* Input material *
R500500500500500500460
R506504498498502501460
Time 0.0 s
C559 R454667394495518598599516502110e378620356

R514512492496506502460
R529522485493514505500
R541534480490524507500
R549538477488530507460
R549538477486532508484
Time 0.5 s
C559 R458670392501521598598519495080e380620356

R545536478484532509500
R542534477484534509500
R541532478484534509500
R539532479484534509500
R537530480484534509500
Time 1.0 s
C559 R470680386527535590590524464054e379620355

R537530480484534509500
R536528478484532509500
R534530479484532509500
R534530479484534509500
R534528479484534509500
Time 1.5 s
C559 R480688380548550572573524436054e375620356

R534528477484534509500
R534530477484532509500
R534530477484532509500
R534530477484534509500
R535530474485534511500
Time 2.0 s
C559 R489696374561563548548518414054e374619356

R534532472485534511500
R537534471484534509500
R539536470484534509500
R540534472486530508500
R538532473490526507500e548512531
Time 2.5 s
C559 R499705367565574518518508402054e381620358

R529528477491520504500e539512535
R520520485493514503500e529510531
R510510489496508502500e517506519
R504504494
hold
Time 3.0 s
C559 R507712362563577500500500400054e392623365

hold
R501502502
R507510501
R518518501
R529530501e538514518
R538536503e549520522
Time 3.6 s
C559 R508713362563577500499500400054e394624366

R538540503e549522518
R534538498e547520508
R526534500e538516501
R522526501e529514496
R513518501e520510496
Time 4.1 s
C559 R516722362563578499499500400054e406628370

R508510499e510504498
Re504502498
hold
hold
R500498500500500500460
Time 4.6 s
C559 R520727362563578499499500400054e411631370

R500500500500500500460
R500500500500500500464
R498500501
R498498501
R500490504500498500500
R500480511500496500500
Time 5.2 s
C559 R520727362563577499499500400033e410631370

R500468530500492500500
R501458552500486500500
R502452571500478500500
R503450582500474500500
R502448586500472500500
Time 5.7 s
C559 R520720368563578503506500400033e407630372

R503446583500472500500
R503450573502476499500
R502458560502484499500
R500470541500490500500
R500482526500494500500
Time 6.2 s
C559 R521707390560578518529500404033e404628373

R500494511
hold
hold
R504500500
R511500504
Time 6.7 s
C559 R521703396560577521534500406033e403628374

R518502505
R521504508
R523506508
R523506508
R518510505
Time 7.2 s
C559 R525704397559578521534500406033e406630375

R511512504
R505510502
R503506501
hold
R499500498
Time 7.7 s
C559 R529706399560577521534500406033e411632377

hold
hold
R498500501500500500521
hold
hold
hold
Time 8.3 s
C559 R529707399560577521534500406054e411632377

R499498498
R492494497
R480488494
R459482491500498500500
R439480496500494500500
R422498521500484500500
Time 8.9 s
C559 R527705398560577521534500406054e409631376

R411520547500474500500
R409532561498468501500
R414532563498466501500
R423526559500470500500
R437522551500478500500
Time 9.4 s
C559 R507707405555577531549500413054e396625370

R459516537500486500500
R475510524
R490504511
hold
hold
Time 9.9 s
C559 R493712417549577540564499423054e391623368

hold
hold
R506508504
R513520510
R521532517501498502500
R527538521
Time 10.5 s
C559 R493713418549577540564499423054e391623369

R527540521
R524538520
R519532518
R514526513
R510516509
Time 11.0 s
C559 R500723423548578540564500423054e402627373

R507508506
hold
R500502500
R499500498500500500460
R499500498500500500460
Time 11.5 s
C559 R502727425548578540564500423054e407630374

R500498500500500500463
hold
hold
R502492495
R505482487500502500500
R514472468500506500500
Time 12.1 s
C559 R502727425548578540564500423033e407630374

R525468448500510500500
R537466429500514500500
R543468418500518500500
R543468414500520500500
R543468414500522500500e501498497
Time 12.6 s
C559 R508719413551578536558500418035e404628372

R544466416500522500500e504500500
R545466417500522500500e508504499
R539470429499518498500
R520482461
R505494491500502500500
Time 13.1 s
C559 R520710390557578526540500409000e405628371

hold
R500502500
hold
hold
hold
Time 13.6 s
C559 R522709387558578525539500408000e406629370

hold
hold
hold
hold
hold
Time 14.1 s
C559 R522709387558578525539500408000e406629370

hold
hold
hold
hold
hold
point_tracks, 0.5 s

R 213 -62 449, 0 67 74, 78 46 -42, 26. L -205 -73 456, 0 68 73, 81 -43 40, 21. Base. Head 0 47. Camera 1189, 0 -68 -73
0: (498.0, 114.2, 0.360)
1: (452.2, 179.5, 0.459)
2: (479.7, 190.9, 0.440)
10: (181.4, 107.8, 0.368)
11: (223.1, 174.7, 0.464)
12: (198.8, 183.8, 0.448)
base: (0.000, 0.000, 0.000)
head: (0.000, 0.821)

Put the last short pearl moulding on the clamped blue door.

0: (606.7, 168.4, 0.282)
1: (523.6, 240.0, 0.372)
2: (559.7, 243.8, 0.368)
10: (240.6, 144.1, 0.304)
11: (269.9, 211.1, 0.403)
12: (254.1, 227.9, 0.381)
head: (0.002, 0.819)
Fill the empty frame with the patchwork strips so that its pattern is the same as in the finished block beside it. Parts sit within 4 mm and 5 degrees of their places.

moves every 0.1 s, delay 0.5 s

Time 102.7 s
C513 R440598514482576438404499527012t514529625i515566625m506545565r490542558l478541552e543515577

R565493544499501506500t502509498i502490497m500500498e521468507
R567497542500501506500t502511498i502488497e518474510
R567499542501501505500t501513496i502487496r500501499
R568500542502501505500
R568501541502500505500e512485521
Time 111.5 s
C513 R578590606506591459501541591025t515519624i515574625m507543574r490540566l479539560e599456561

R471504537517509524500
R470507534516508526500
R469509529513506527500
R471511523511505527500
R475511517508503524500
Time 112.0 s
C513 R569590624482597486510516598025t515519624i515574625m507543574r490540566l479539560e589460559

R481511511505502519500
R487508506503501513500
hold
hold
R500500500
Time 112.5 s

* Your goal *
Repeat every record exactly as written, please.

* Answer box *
R500500500500500500460
R506504498498502501460
Time 0.0 s
C559 R454667394495518598599516502110e378620356

R514512492496506502460
R529522485493514505500
R541534480490524507500
R549538477488530507460
R549538477486532508484
Time 0.5 s
C559 R458670392501521598598519495080e380620356

R545536478484532509500
R542534477484534509500
R541532478484534509500
R539532479484534509500
R537530480484534509500
Time 1.0 s
C559 R470680386527535590590524464054e379620355

R537530480484534509500
R536528478484532509500
R534530479484532509500
R534530479484534509500
R534528479484534509500
Time 1.5 s
C559 R480688380548550572573524436054e375620356

R534528477484534509500
R534530477484532509500
R534530477484532509500
R534530477484534509500
R535530474485534511500
Time 2.0 s
C559 R489696374561563548548518414054e374619356

R534532472485534511500
R537534471484534509500
R539536470484534509500
R540534472486530508500
R538532473490526507500e548512531
Time 2.5 s
C559 R499705367565574518518508402054e381620358

R529528477491520504500e539512535
R520520485493514503500e529510531
R510510489496508502500e517506519
R504504494
hold
Time 3.0 s
C559 R507712362563577500500500400054e392623365

hold
R501502502
R507510501
R518518501
R529530501e538514518
R538536503e549520522
Time 3.6 s
C559 R508713362563577500499500400054e394624366

R538540503e549522518
R534538498e547520508
R526534500e538516501
R522526501e529514496
R513518501e520510496
Time 4.1 s
C559 R516722362563578499499500400054e406628370

R508510499e510504498
Re504502498
hold
hold
R500498500500500500460
Time 4.6 s
C559 R520727362563578499499500400054e411631370

R500500500500500500460
R500500500500500500464
R498500501
R498498501
R500490504500498500500
R500480511500496500500
Time 5.2 s
C559 R520727362563577499499500400033e410631370

R500468530500492500500
R501458552500486500500
R502452571500478500500
R503450582500474500500
R502448586500472500500
Time 5.7 s
C559 R520720368563578503506500400033e407630372

R503446583500472500500
R503450573502476499500
R502458560502484499500
R500470541500490500500
R500482526500494500500
Time 6.2 s
C559 R521707390560578518529500404033e404628373

R500494511
hold
hold
R504500500
R511500504
Time 6.7 s
C559 R521703396560577521534500406033e403628374

R518502505
R521504508
R523506508
R523506508
R518510505
Time 7.2 s
C559 R525704397559578521534500406033e406630375

R511512504
R505510502
R503506501
hold
R499500498
Time 7.7 s
C559 R529706399560577521534500406033e411632377

hold
hold
R498500501500500500521
hold
hold
hold
Time 8.3 s
C559 R529707399560577521534500406054e411632377

R499498498
R492494497
R480488494
R459482491500498500500
R439480496500494500500
R422498521500484500500
Time 8.9 s
C559 R527705398560577521534500406054e409631376

R411520547500474500500
R409532561498468501500
R414532563498466501500
R423526559500470500500
R437522551500478500500
Time 9.4 s
C559 R507707405555577531549500413054e396625370

R459516537500486500500
R475510524
R490504511
hold
hold
Time 9.9 s
C559 R493712417549577540564499423054e391623368

hold
hold
R506508504
R513520510
R521532517501498502500
R527538521
Time 10.5 s
C559 R493713418549577540564499423054e391623369

R527540521
R524538520
R519532518
R514526513
R510516509
Time 11.0 s
C559 R500723423548578540564500423054e402627373

R507508506
hold
R500502500
R499500498500500500460
R499500498500500500460
Time 11.5 s
C559 R502727425548578540564500423054e407630374

R500498500500500500463
hold
hold
R502492495
R505482487500502500500
R514472468500506500500
Time 12.1 s
C559 R502727425548578540564500423033e407630374

R525468448500510500500
R537466429500514500500
R543468418500518500500
R543468414500520500500
R543468414500522500500e501498497
Time 12.6 s
C559 R508719413551578536558500418035e404628372

R544466416500522500500e504500500
R545466417500522500500e508504499
R539470429499518498500
R520482461
R505494491500502500500
Time 13.1 s
C559 R520710390557578526540500409000e405628371

hold
R500502500
hold
hold
hold
Time 13.6 s
C559 R522709387558578525539500408000e406629370

hold
hold
hold
hold
hold
Time 14.1 s
C559 R522709387558578525539500408000e406629370

hold
hold
hold
hold
hold
point_tracks, 0.5 s

R 213 -62 449, 0 67 74, 78 46 -42, 26. L -205 -73 456, 0 68 73, 81 -43 40, 21. Base. Head 0 47. Camera 1189, 0 -68 -73
0: (498.0, 114.2, 0.360)
1: (452.2, 179.5, 0.459)
2: (479.7, 190.9, 0.440)
10: (181.4, 107.8, 0.368)
11: (223.1, 174.7, 0.464)
12: (198.8, 183.8, 0.448)
base: (0.000, 0.000, 0.000)
head: (0.000, 0.821)

Put the last short pearl moulding on the clamped blue door.

0: (606.7, 168.4, 0.282)
1: (523.6, 240.0, 0.372)
2: (559.7, 243.8, 0.368)
10: (240.6, 144.1, 0.304)
11: (269.9, 211.1, 0.403)
12: (254.1, 227.9, 0.381)
head: (0.002, 0.819)
Fill the empty frame with the patchwork strips so that its pattern is the same as in the finished block beside it. Parts sit within 4 mm and 5 degrees of their places.

moves every 0.1 s, delay 0.5 s

Time 102.7 s
C513 R440598514482576438404499527012t514529625i515566625m506545565r490542558l478541552e543515577

R565493544499501506500t502509498i502490497m500500498e521468507
R567497542500501506500t502511498i502488497e518474510
R567499542501501505500t501513496i502487496r500501499
R568500542502501505500
R568501541502500505500e512485521
Time 111.5 s
C513 R578590606506591459501541591025t515519624i515574625m507543574r490540566l479539560e599456561

R471504537517509524500
R470507534516508526500
R469509529513506527500
R471511523511505527500
R475511517508503524500
Time 112.0 s
C513 R569590624482597486510516598025t515519624i515574625m507543574r490540566l479539560e589460559

R481511511505502519500
R487508506503501513500
hold
hold
R500500500
Time 112.5 s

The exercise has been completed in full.